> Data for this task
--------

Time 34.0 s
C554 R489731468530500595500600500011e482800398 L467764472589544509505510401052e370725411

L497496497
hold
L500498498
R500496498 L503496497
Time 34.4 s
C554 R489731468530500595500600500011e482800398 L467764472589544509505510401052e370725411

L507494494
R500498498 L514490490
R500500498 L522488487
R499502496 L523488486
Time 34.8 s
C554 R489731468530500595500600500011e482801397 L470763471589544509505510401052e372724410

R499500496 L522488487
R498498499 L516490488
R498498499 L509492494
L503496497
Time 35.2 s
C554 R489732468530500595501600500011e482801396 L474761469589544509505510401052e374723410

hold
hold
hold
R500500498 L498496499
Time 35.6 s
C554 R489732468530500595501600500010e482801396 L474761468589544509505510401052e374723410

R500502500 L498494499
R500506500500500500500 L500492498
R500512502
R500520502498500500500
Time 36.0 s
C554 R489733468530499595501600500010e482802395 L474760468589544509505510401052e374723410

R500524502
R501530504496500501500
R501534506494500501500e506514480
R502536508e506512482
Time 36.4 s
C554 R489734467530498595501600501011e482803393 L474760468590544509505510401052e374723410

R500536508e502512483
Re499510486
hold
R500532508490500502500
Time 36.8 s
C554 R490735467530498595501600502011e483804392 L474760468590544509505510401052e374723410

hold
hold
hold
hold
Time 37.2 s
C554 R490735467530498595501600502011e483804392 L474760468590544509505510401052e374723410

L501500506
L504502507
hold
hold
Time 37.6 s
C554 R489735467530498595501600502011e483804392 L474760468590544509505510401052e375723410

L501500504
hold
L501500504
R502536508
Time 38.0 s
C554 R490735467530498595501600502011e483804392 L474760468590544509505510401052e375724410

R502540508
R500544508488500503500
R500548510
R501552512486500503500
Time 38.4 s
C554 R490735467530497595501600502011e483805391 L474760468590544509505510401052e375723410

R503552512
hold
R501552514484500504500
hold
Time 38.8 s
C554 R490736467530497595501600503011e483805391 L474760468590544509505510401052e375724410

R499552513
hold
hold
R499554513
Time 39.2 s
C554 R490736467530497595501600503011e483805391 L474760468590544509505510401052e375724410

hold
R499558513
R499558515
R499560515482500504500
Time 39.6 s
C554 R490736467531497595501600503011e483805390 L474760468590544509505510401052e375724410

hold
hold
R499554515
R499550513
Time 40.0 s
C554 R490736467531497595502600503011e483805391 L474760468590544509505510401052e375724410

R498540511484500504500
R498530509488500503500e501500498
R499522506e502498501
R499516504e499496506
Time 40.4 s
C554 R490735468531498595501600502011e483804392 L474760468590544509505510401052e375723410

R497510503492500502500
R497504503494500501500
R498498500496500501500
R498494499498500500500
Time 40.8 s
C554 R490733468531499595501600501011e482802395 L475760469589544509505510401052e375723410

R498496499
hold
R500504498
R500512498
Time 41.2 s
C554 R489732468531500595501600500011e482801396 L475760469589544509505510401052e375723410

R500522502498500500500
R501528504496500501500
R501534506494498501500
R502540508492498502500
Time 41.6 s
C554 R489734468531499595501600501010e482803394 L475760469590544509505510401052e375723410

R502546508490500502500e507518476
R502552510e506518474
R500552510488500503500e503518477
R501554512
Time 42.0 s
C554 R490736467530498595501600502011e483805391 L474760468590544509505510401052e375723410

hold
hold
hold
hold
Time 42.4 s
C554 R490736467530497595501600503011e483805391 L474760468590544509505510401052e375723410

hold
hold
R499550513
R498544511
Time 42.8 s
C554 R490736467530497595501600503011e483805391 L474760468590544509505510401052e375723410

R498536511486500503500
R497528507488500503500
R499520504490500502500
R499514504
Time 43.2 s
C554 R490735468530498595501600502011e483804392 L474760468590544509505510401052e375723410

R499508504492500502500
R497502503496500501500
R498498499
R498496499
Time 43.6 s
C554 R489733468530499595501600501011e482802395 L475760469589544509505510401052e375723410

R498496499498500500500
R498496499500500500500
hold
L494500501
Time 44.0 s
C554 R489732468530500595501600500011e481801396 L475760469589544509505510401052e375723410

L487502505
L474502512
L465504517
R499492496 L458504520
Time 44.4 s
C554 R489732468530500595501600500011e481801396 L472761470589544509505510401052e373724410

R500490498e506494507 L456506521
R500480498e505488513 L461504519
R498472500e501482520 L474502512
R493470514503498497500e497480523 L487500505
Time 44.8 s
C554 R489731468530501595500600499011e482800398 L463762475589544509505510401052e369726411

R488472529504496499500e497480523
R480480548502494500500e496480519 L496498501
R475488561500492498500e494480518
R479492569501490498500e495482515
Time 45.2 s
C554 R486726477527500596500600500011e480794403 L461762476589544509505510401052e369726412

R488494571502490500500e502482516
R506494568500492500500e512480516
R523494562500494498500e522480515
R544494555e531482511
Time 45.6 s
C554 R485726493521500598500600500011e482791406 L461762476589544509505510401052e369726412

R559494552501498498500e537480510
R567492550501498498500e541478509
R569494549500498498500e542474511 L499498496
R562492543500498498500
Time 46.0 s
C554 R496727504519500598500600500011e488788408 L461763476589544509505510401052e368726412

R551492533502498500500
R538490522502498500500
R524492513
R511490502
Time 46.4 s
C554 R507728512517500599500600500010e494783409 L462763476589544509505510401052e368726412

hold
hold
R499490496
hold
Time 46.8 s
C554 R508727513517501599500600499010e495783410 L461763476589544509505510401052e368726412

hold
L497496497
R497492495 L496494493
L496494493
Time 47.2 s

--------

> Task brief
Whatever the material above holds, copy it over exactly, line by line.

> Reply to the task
Time 34.0 s
C554 R489731468530500595500600500011e482800398 L467764472589544509505510401052e370725411

L497496497
hold
L500498498
R500496498 L503496497
Time 34.4 s
C554 R489731468530500595500600500011e482800398 L467764472589544509505510401052e370725411

L507494494
R500498498 L514490490
R500500498 L522488487
R499502496 L523488486
Time 34.8 s
C554 R489731468530500595500600500011e482801397 L470763471589544509505510401052e372724410

R499500496 L522488487
R498498499 L516490488
R498498499 L509492494
L503496497
Time 35.2 s
C554 R489732468530500595501600500011e482801396 L474761469589544509505510401052e374723410

hold
hold
hold
R500500498 L498496499
Time 35.6 s
C554 R489732468530500595501600500010e482801396 L474761468589544509505510401052e374723410

R500502500 L498494499
R500506500500500500500 L500492498
R500512502
R500520502498500500500
Time 36.0 s
C554 R489733468530499595501600500010e482802395 L474760468589544509505510401052e374723410

R500524502
R501530504496500501500
R501534506494500501500e506514480
R502536508e506512482
Time 36.4 s
C554 R489734467530498595501600501011e482803393 L474760468590544509505510401052e374723410

R500536508e502512483
Re499510486
hold
R500532508490500502500
Time 36.8 s
C554 R490735467530498595501600502011e483804392 L474760468590544509505510401052e374723410

hold
hold
hold
hold
Time 37.2 s
C554 R490735467530498595501600502011e483804392 L474760468590544509505510401052e374723410

L501500506
L504502507
hold
hold
Time 37.6 s
C554 R489735467530498595501600502011e483804392 L474760468590544509505510401052e375723410

L501500504
hold
L501500504
R502536508
Time 38.0 s
C554 R490735467530498595501600502011e483804392 L474760468590544509505510401052e375724410

R502540508
R500544508488500503500
R500548510
R501552512486500503500
Time 38.4 s
C554 R490735467530497595501600502011e483805391 L474760468590544509505510401052e375723410

R503552512
hold
R501552514484500504500
hold
Time 38.8 s
C554 R490736467530497595501600503011e483805391 L474760468590544509505510401052e375724410

R499552513
hold
hold
R499554513
Time 39.2 s
C554 R490736467530497595501600503011e483805391 L474760468590544509505510401052e375724410

hold
R499558513
R499558515
R499560515482500504500
Time 39.6 s
C554 R490736467531497595501600503011e483805390 L474760468590544509505510401052e375724410

hold
hold
R499554515
R499550513
Time 40.0 s
C554 R490736467531497595502600503011e483805391 L474760468590544509505510401052e375724410

R498540511484500504500
R498530509488500503500e501500498
R499522506e502498501
R499516504e499496506
Time 40.4 s
C554 R490735468531498595501600502011e483804392 L474760468590544509505510401052e375723410

R497510503492500502500
R497504503494500501500
R498498500496500501500
R498494499498500500500
Time 40.8 s
C554 R490733468531499595501600501011e482802395 L475760469589544509505510401052e375723410

R498496499
hold
R500504498
R500512498
Time 41.2 s
C554 R489732468531500595501600500011e482801396 L475760469589544509505510401052e375723410

R500522502498500500500
R501528504496500501500
R501534506494498501500
R502540508492498502500
Time 41.6 s
C554 R489734468531499595501600501010e482803394 L475760469590544509505510401052e375723410

R502546508490500502500e507518476
R502552510e506518474
R500552510488500503500e503518477
R501554512
Time 42.0 s
C554 R490736467530498595501600502011e483805391 L474760468590544509505510401052e375723410

hold
hold
hold
hold
Time 42.4 s
C554 R490736467530497595501600503011e483805391 L474760468590544509505510401052e375723410

hold
hold
R499550513
R498544511
Time 42.8 s
C554 R490736467530497595501600503011e483805391 L474760468590544509505510401052e375723410

R498536511486500503500
R497528507488500503500
R499520504490500502500
R499514504
Time 43.2 s
C554 R490735468530498595501600502011e483804392 L474760468590544509505510401052e375723410

R499508504492500502500
R497502503496500501500
R498498499
R498496499
Time 43.6 s
C554 R489733468530499595501600501011e482802395 L475760469589544509505510401052e375723410

R498496499498500500500
R498496499500500500500
hold
L494500501
Time 44.0 s
C554 R489732468530500595501600500011e481801396 L475760469589544509505510401052e375723410

L487502505
L474502512
L465504517
R499492496 L458504520
Time 44.4 s
C554 R489732468530500595501600500011e481801396 L472761470589544509505510401052e373724410

R500490498e506494507 L456506521
R500480498e505488513 L461504519
R498472500e501482520 L474502512
R493470514503498497500e497480523 L487500505
Time 44.8 s
C554 R489731468530501595500600499011e482800398 L463762475589544509505510401052e369726411

R488472529504496499500e497480523
R480480548502494500500e496480519 L496498501
R475488561500492498500e494480518
R479492569501490498500e495482515
Time 45.2 s
C554 R486726477527500596500600500011e480794403 L461762476589544509505510401052e369726412

R488494571502490500500e502482516
R506494568500492500500e512480516
R523494562500494498500e522480515
R544494555e531482511
Time 45.6 s
C554 R485726493521500598500600500011e482791406 L461762476589544509505510401052e369726412

R559494552501498498500e537480510
R567492550501498498500e541478509
R569494549500498498500e542474511 L499498496
R562492543500498498500
Time 46.0 s
C554 R496727504519500598500600500011e488788408 L461763476589544509505510401052e368726412

R551492533502498500500
R538490522502498500500
R524492513
R511490502
Time 46.4 s
C554 R507728512517500599500600500010e494783409 L462763476589544509505510401052e368726412

hold
hold
R499490496
hold
Time 46.8 s
C554 R508727513517501599500600499010e495783410 L461763476589544509505510401052e368726412

hold
L497496497
R497492495 L496494493
L496494493
Time 47.2 s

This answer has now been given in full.